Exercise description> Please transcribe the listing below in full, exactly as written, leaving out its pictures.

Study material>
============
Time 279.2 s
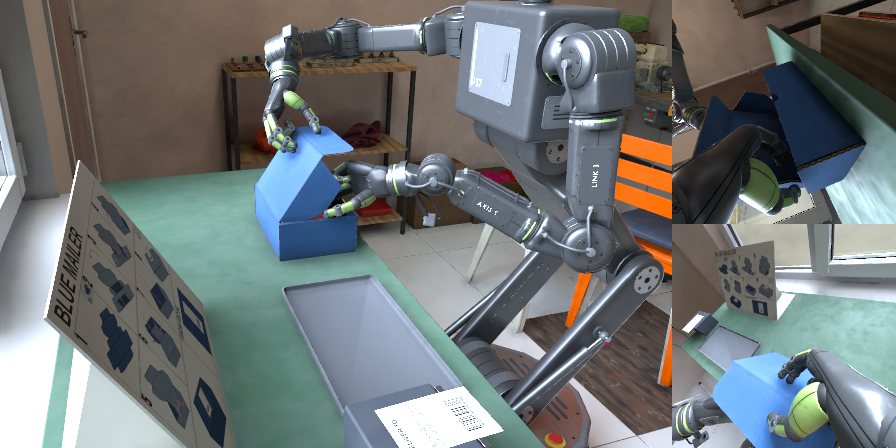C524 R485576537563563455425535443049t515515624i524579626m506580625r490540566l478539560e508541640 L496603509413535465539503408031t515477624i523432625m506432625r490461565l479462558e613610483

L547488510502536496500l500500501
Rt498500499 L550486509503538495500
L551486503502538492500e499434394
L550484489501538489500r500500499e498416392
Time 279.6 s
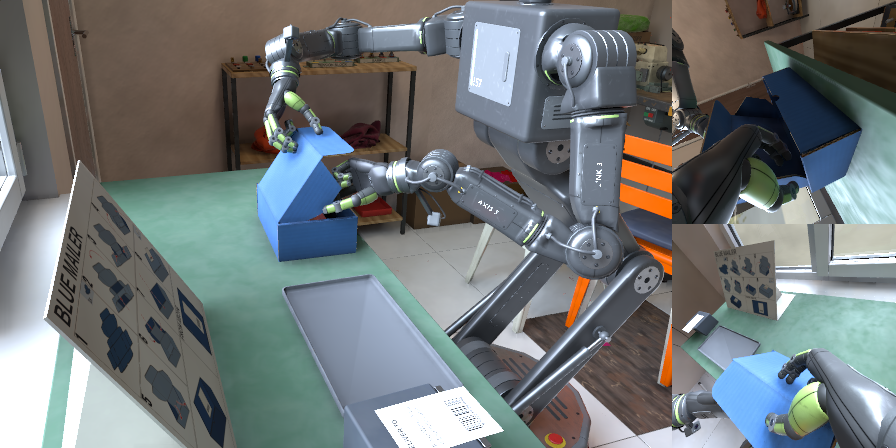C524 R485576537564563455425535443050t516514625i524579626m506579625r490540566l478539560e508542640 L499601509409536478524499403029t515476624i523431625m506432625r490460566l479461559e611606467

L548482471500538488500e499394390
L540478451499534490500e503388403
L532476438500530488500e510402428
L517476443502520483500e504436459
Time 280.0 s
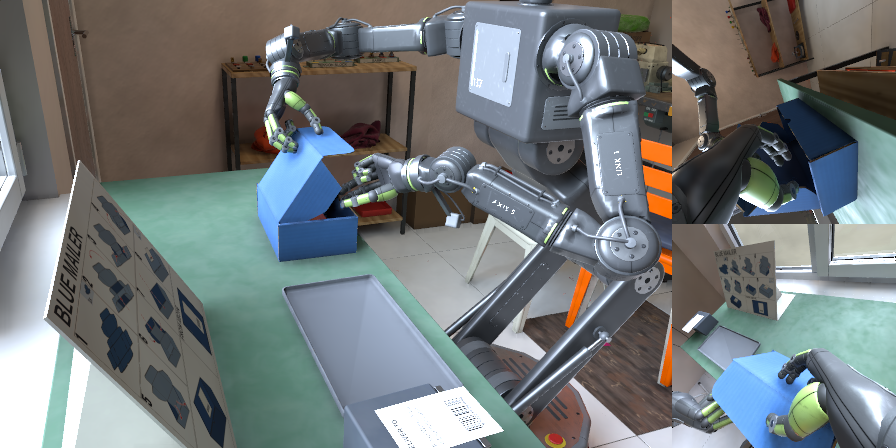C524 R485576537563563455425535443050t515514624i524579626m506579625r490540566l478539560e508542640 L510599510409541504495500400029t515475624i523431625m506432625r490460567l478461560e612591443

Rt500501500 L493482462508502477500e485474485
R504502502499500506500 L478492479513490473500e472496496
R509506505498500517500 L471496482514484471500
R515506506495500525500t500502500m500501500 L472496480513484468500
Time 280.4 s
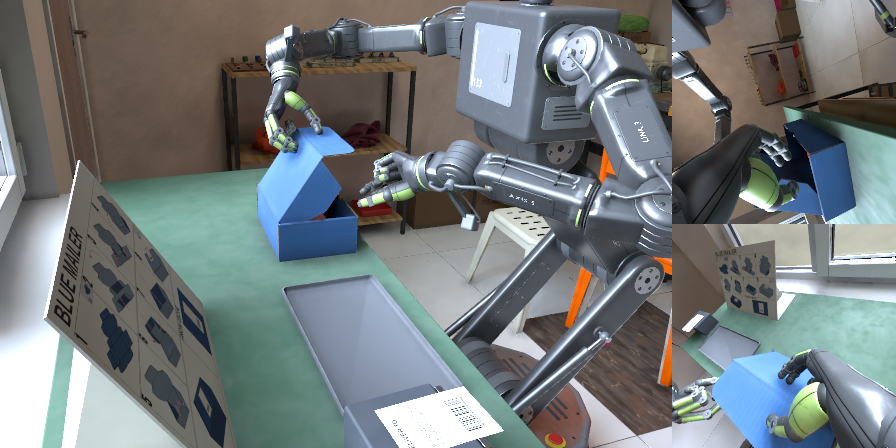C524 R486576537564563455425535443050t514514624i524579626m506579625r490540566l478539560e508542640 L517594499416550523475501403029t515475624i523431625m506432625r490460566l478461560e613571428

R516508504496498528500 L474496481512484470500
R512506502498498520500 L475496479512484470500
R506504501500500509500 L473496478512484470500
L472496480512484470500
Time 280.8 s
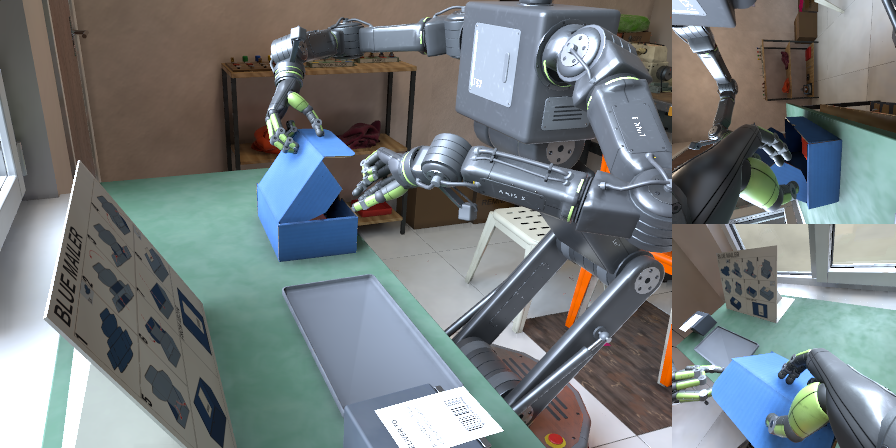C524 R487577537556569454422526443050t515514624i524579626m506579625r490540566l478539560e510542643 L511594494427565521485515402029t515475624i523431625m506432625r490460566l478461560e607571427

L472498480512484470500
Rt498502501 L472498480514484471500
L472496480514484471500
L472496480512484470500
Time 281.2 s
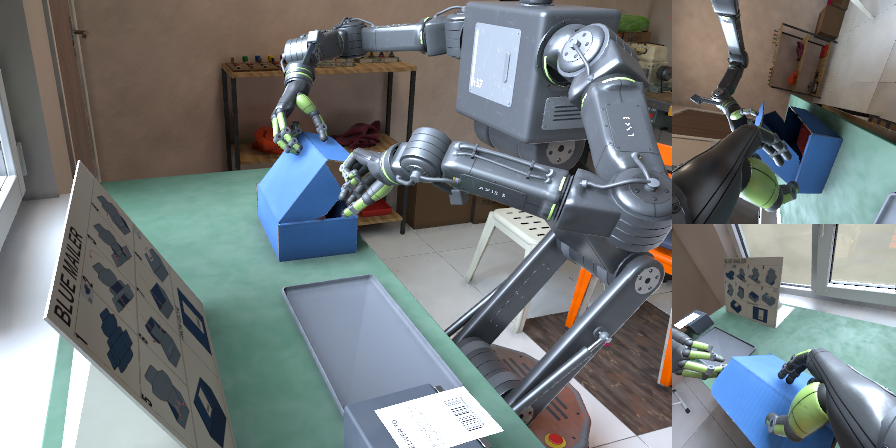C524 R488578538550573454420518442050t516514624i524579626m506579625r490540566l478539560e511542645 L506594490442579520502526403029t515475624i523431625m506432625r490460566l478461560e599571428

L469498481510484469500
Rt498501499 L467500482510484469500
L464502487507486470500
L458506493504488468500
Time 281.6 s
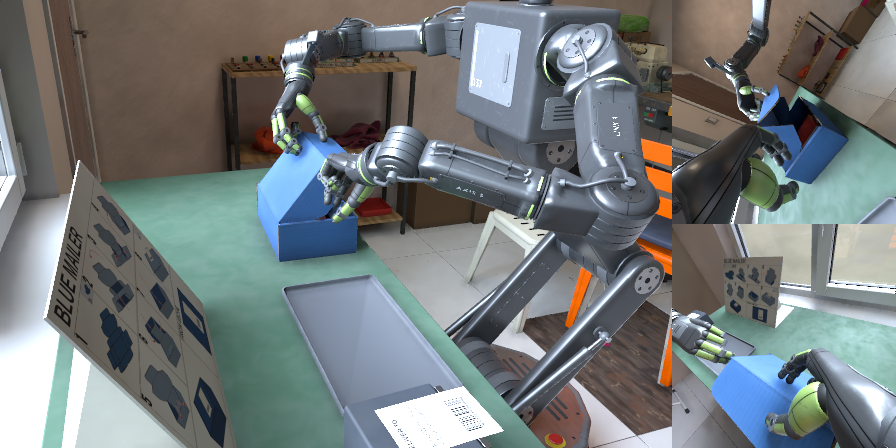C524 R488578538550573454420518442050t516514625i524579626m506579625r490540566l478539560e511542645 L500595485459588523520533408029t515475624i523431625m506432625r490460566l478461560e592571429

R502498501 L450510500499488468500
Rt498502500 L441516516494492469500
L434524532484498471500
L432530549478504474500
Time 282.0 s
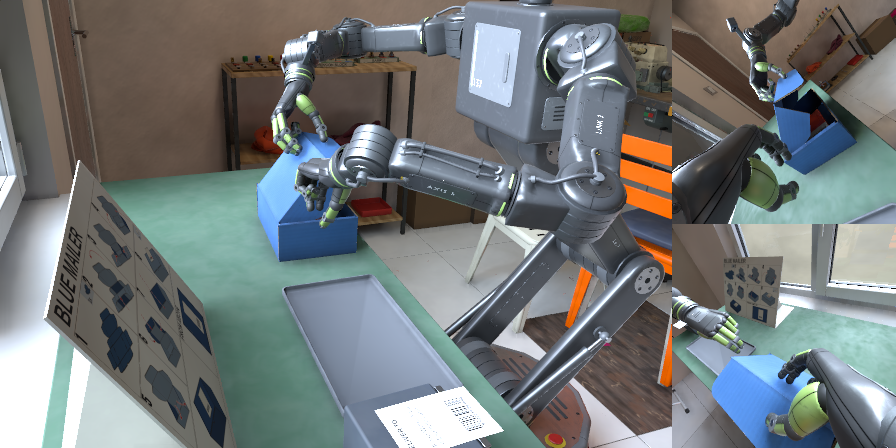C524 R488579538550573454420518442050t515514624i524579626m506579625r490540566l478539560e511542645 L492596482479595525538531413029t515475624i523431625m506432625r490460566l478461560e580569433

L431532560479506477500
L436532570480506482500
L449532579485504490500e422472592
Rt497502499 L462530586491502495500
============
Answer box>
Time 279.2 s
C524 R485576537563563455425535443049t515515624i524579626m506580625r490540566l478539560e508541640 L496603509413535465539503408031t515477624i523432625m506432625r490461565l479462558e613610483

L547488510502536496500l500500501
Rt498500499 L550486509503538495500
L551486503502538492500e499434394
L550484489501538489500r500500499e498416392
Time 279.6 s
C524 R485576537564563455425535443050t516514625i524579626m506579625r490540566l478539560e508542640 L499601509409536478524499403029t515476624i523431625m506432625r490460566l479461559e611606467

L548482471500538488500e499394390
L540478451499534490500e503388403
L532476438500530488500e510402428
L517476443502520483500e504436459
Time 280.0 s
C524 R485576537563563455425535443050t515514624i524579626m506579625r490540566l478539560e508542640 L510599510409541504495500400029t515475624i523431625m506432625r490460567l478461560e612591443

Rt500501500 L493482462508502477500e485474485
R504502502499500506500 L478492479513490473500e472496496
R509506505498500517500 L471496482514484471500
R515506506495500525500t500502500m500501500 L472496480513484468500
Time 280.4 s
C524 R486576537564563455425535443050t514514624i524579626m506579625r490540566l478539560e508542640 L517594499416550523475501403029t515475624i523431625m506432625r490460566l478461560e613571428

R516508504496498528500 L474496481512484470500
R512506502498498520500 L475496479512484470500
R506504501500500509500 L473496478512484470500
L472496480512484470500
Time 280.8 s
C524 R487577537556569454422526443050t515514624i524579626m506579625r490540566l478539560e510542643 L511594494427565521485515402029t515475624i523431625m506432625r490460566l478461560e607571427

L472498480512484470500
Rt498502501 L472498480514484471500
L472496480514484471500
L472496480512484470500
Time 281.2 s
C524 R488578538550573454420518442050t516514624i524579626m506579625r490540566l478539560e511542645 L506594490442579520502526403029t515475624i523431625m506432625r490460566l478461560e599571428

L469498481510484469500
Rt498501499 L467500482510484469500
L464502487507486470500
L458506493504488468500
Time 281.6 s
C524 R488578538550573454420518442050t516514625i524579626m506579625r490540566l478539560e511542645 L500595485459588523520533408029t515475624i523431625m506432625r490460566l478461560e592571429

R502498501 L450510500499488468500
Rt498502500 L441516516494492469500
L434524532484498471500
L432530549478504474500
Time 282.0 s
C524 R488579538550573454420518442050t515514624i524579626m506579625r490540566l478539560e511542645 L492596482479595525538531413029t515475624i523431625m506432625r490460566l478461560e580569433

L431532560479506477500
L436532570480506482500
L449532579485504490500e422472592
Rt497502499 L462530586491502495500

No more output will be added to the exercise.